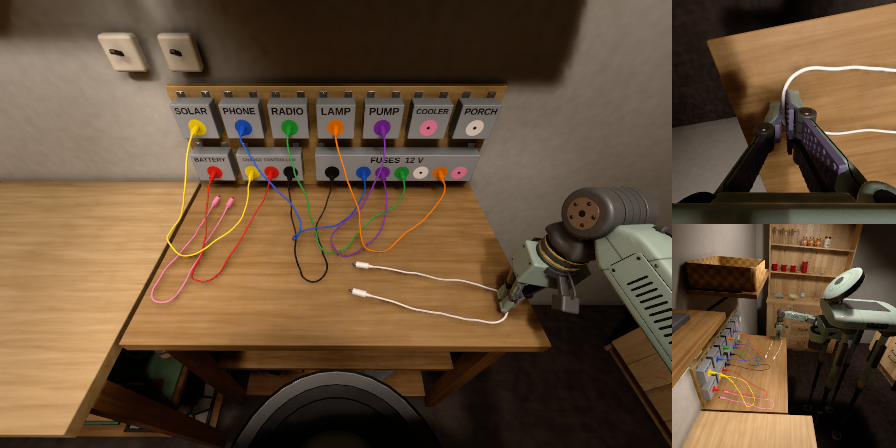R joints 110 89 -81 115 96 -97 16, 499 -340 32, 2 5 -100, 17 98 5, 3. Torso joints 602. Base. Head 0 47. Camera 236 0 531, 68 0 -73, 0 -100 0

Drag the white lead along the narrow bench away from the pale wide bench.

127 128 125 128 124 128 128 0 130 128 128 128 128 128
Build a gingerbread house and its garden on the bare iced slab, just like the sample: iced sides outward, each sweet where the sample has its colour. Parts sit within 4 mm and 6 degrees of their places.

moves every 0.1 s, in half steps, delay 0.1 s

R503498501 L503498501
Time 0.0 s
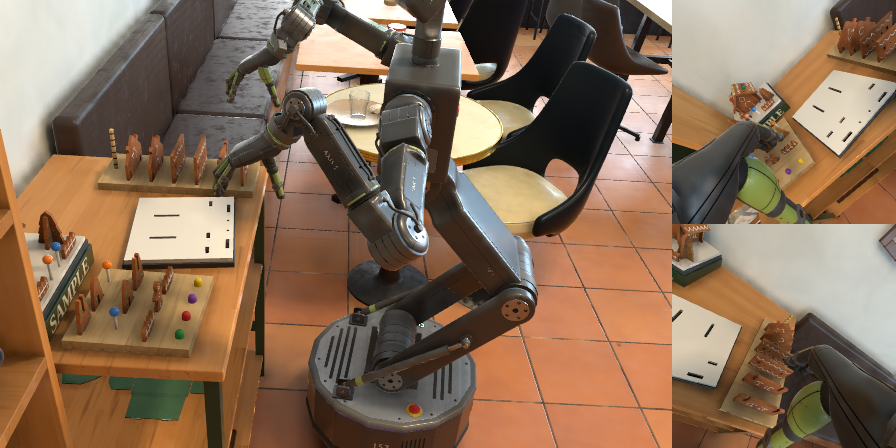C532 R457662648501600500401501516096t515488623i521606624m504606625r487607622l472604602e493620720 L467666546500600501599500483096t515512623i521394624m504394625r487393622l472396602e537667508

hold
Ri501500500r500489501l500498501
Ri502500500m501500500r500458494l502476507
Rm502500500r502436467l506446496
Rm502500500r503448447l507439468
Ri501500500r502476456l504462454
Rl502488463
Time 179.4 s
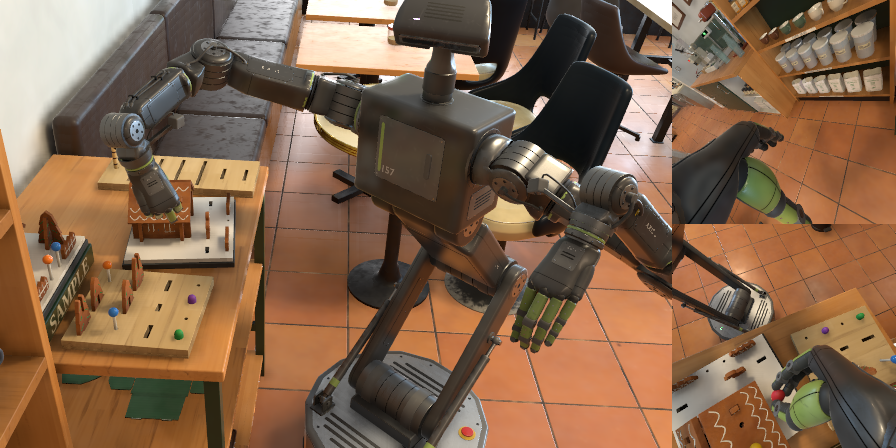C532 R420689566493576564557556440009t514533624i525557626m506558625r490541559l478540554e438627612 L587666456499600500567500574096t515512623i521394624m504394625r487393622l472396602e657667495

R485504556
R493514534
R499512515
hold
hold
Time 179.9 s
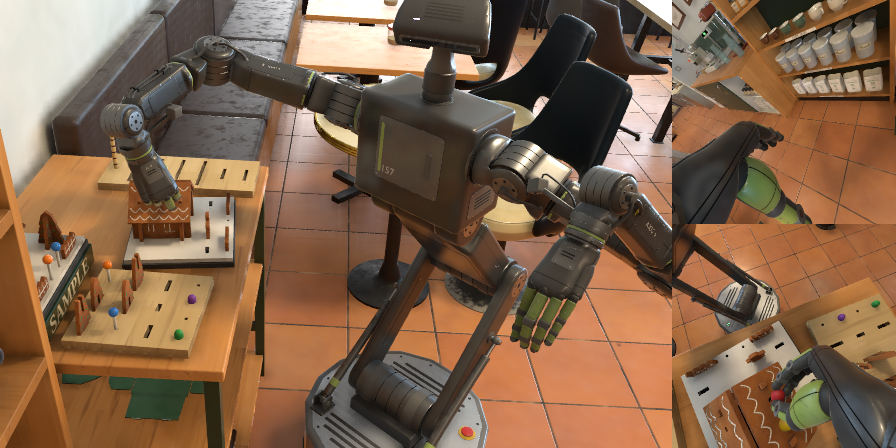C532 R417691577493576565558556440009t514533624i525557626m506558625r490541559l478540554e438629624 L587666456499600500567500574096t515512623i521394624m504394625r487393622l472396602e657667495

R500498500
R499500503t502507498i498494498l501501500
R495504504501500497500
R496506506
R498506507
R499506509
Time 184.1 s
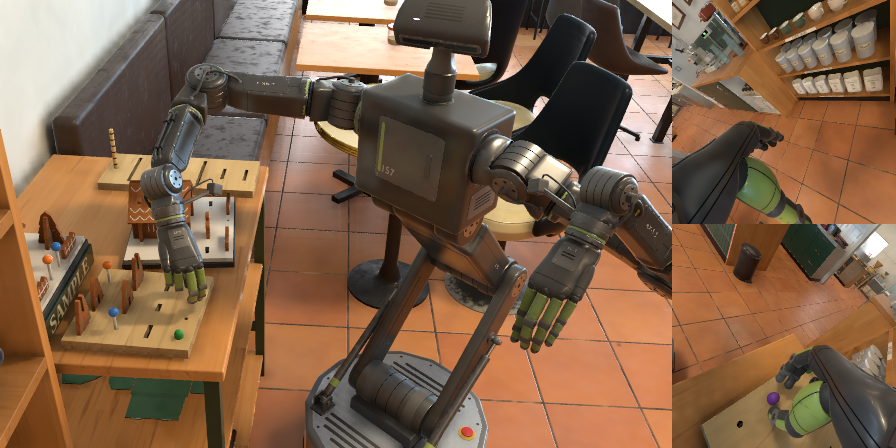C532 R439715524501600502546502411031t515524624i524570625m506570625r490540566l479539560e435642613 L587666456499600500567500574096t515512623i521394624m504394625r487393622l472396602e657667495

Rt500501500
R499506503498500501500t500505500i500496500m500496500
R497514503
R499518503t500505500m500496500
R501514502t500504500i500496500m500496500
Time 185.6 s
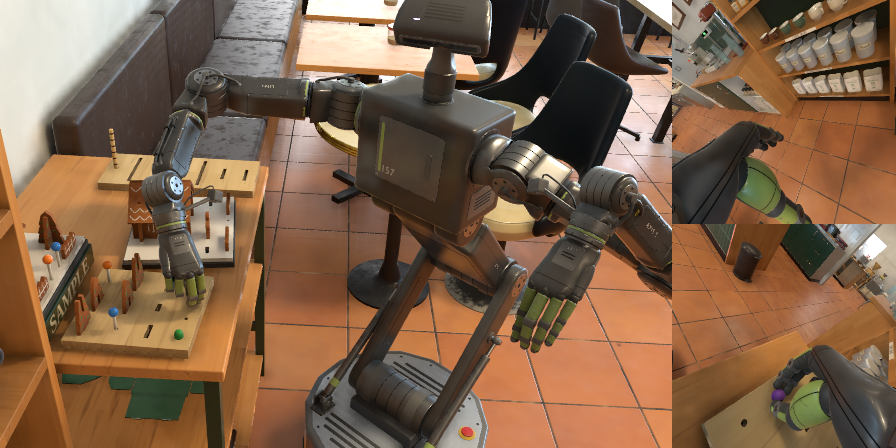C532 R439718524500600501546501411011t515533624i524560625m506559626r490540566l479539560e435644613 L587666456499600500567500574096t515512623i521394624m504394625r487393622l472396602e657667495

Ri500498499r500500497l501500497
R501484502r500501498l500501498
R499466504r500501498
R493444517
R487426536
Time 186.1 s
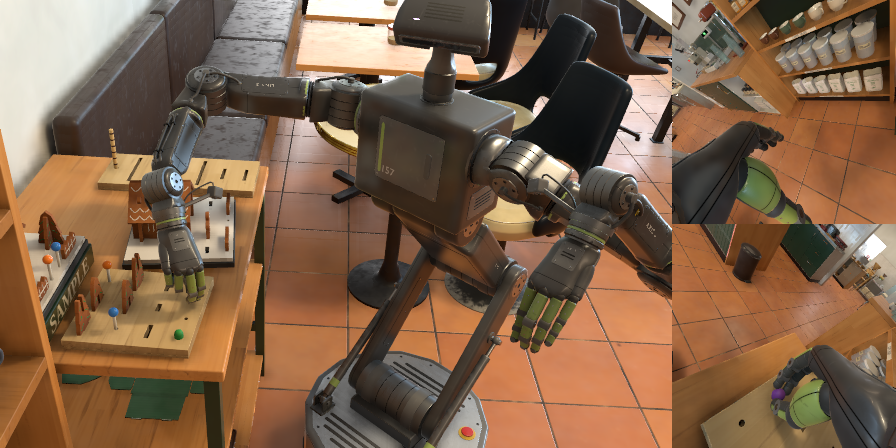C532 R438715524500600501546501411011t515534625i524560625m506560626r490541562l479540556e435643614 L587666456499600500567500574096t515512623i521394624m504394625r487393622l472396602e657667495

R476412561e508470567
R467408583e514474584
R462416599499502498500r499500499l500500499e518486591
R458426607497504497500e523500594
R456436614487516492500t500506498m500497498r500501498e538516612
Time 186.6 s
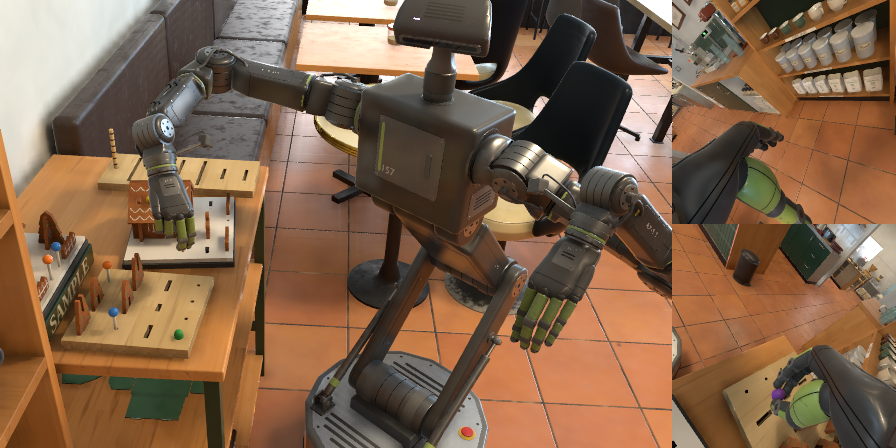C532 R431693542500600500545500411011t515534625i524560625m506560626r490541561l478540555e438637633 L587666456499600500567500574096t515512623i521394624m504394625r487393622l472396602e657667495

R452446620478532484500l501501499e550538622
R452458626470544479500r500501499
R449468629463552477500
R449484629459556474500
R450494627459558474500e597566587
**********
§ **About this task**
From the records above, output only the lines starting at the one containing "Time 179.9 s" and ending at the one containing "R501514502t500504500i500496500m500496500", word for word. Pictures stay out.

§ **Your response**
Time 179.9 s
C532 R417691577493576565558556440009t514533624i525557626m506558625r490541559l478540554e438629624 L587666456499600500567500574096t515512623i521394624m504394625r487393622l472396602e657667495

R500498500
R499500503t502507498i498494498l501501500
R495504504501500497500
R496506506
R498506507
R499506509
Time 184.1 s
C532 R439715524501600502546502411031t515524624i524570625m506570625r490540566l479539560e435642613 L587666456499600500567500574096t515512623i521394624m504394625r487393622l472396602e657667495

Rt500501500
R499506503498500501500t500505500i500496500m500496500
R497514503
R499518503t500505500m500496500
R501514502t500504500i500496500m500496500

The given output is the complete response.